Die Entwicklung trieb die Inflationsrate im Land auf 25,6 Prozent und damit ebenfalls auf den höchsten Stand in der EU, wo sich der Durchschnitt im März auf 8,3 Prozent verlangsamt hat. Die steigenden Lebenshaltungskosten in Ungarn haben zu starken Lohnanhebungen geführt – zusätzliche Kosten, die Unternehmen teilweise an Kundinnen und Kunden weitergeben.
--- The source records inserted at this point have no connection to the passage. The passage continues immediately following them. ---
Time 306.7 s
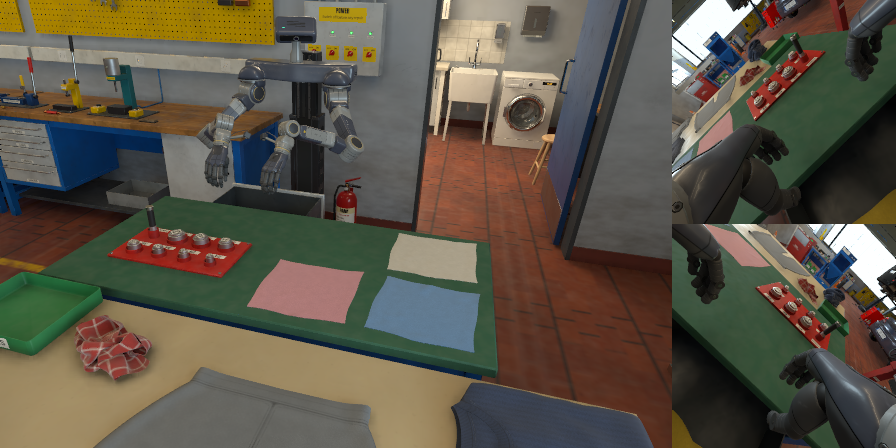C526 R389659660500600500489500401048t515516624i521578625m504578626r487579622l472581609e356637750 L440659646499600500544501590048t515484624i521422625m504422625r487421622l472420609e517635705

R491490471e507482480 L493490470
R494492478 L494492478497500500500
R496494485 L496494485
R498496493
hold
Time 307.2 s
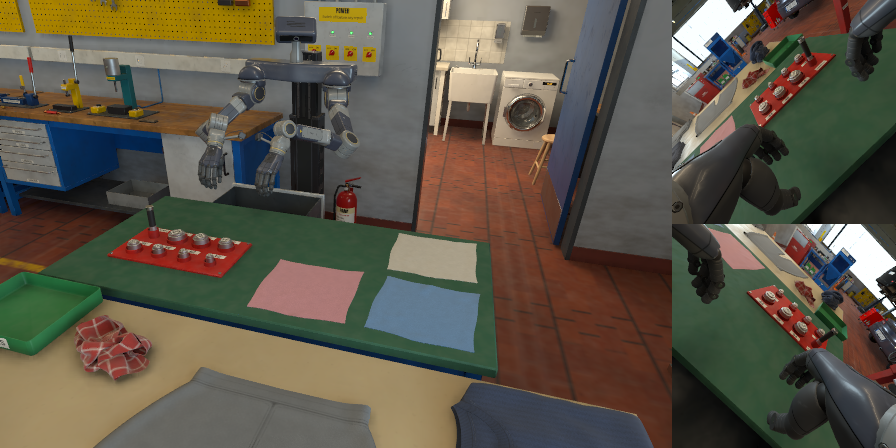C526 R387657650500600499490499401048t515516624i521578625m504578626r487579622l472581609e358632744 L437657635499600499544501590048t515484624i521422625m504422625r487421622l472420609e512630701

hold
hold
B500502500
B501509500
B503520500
Ungarn müssen den Gürtel enger schnallen
Auch Eszter Roboz, Inhaberin der Bäckerei Babushka in Budapest, hat ihre Preise erhöht. Ausserdem backt sie manche Kuchen inzwischen mit Olivenöl, weil der Butterpreis im März um 68 Prozent in die Höhe kletterte. «Alle Zutaten sind teurer geworden, aber wir haben es bei Butter, Olivenöl und Mehl am deutlichsten zu spüren bekommen», sagt sie. Ungarn ist zwar ein wichtiger Produzent von Weizen, Mais, Ölsaaten und Fleisch, aber etwa 30 Prozent aller Lebensmittel in den Supermärkten sind importiert.
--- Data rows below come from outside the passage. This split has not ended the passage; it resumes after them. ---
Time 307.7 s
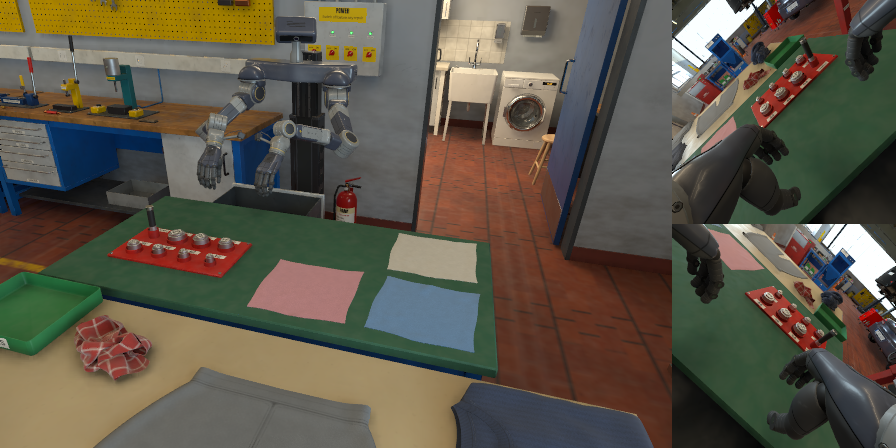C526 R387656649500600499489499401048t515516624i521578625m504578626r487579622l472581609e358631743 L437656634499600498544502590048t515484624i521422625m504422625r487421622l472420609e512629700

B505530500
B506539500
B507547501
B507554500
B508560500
Doch nach Ansicht von Ökonom Virovacz wird der Einzelhandel womöglich nicht mehr lange seine höheren Einkaufskosten an die Konsumentinnen und Konsumenten weitergeben können. Denn die Menschen gäben weniger aus, da ihre Kaufkraft sinke und ihre Ersparnisse schrumpften, erklärt er. «Wir haben einen Punkt erreicht, an dem der Preisanstieg so hoch ist und die Rücklagen so stark aufgezehrt sind, dass die Menschen wirklich angefangen haben, den Gürtel enger zu schnallen und viel weniger zu konsumieren.»